An educator’s focus can make the difference
Tuesday, August 22, 2017
As an educator at the midpoint of my career, I have witnessed numerous colleagues retire from a successful career in education and transition to a second, unrelated career almost seamlessly.
I have often asked myself how is this possible? Do they possess a special skill or training that has enabled them to transition so effortlessly? Were they privileged to inherit this special skill? Do they have the "golden touch" that permits them to become successful at whatever they so choose to undertake?
The answers to these questions were simple, but revolutionary. Each retiree possessed a strong focus on the task at hand.
Each, regardless of position (i.e. administration, special education, regular classroom teacher, etc.), never stopped exploring. They were the individuals who were willing to implement the latest technique or strategy in their classroom or building.
Maria Popova, in her article on "the true purpose of education" based on the works of John Dewey, writes that two of the most important and universal natural faculties essential for learning are curiosity and a desire for fullness of experience.
She believes, as did Dewey, that educators should not settle for mediocrity. They should always challenge not only their students, but also themselves. If they do not seek knowledge, or have a focus in life, they will cease to grow as an effective educator.

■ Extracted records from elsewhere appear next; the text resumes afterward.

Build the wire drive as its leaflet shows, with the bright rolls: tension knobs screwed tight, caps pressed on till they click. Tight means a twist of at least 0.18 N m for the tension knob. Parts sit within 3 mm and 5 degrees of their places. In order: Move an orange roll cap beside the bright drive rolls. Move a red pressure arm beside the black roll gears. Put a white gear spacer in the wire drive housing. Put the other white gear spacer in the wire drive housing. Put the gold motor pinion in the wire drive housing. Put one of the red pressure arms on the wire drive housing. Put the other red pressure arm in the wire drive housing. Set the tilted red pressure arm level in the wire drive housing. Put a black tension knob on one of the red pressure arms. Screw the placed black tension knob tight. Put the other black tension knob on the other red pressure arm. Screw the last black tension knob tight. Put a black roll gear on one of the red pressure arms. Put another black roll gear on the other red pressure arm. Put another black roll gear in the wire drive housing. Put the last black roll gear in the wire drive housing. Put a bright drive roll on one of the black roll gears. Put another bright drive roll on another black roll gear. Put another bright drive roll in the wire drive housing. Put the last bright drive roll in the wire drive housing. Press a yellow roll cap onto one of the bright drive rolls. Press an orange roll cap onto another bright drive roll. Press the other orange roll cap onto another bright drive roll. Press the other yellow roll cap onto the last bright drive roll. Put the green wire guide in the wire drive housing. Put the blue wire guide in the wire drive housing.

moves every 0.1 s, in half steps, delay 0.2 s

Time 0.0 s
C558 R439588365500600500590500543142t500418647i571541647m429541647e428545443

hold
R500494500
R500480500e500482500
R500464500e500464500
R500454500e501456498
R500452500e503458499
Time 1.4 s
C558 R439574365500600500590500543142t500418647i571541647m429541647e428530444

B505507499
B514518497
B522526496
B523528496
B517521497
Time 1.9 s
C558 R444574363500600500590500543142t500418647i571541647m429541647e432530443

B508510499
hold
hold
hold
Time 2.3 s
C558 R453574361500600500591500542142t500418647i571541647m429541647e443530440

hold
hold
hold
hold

"The curious mind is constantly alert and exploring, seeking material for thought, as a vigorous and healthy body seeks nutriment," Dewey wrote. "Eagerness for experience, for new and varied contacts, is found where wonder is found. To the open mind, nature and social experience are full of varied and subtle challenges to look further."
Educators who focus on a goal and work to achieve this goal will be successful. Their work in the classroom and in their personal lives will not go unnoticed by their colleagues, family and friends.
Robert Spadinger believed focus means identifying your most important "task" and giving 100 percent of your attention to it. You melt with your task, you become one with it, and there is nothing else.
Unfortunately, not all educators realize their potential and need assistance in identifying a focus. Spadinger writes, "One of the main reason for failure (in any area of life) is the lack of focus. If you are not laser-like focused on what you want, it will either be very difficult for you to obtain it or it will take much longer than necessary."
Effective school leaders must create an environment for teachers to grow and develop their focus. But how can school leaders aid teachers in developing focus?
In a 2015 case study, Jeff Keller and Marfel Kusko confirmed the importance of leadership and focus. Marylin Avenue School leaders shaped the staff meetings into professional learning sessions.
A school leadership team, led by a principal and teacher leaders, planned activities for the staff and allocated the necessary resources. These activities included professional development centering on student achievement goals and plans for students to achieve such goals.
This system created a collaborative culture that enabled teachers to focus not only student goals, but also personal goals as well. Teachers began to see the connections, and student achievement increased. The teachers developed a focus on student achievement and collaboration that permitted the entire staff to learn from one another for the benefit of all students in the school district.
Federal mandates such as No Child Left Behind (NCLB) and Every Student Succeeds Act (ESSA) have forced school districts across the United States to implement new programs on a continuous basis in the hopes of improving student achievement outlined via these mandates.
The state of Ohio has developed the Ohio Improvement Process based on planning, collaboration and goal setting. The program, which has been implement statewide for almost a decade has had mixed results. Though the program promises student growth, studies have proven it cannot be truly successful without district leadership cultivating a strong teacher's focus.
It is imperative that today's educators develop a focus on planning and collaboration facilitated by building and district leadership. Everyone must work together to develop a plan that will impact student growth.
Without proper planning and input from all stakeholders to develop a central focus, the initiative is doomed to failure.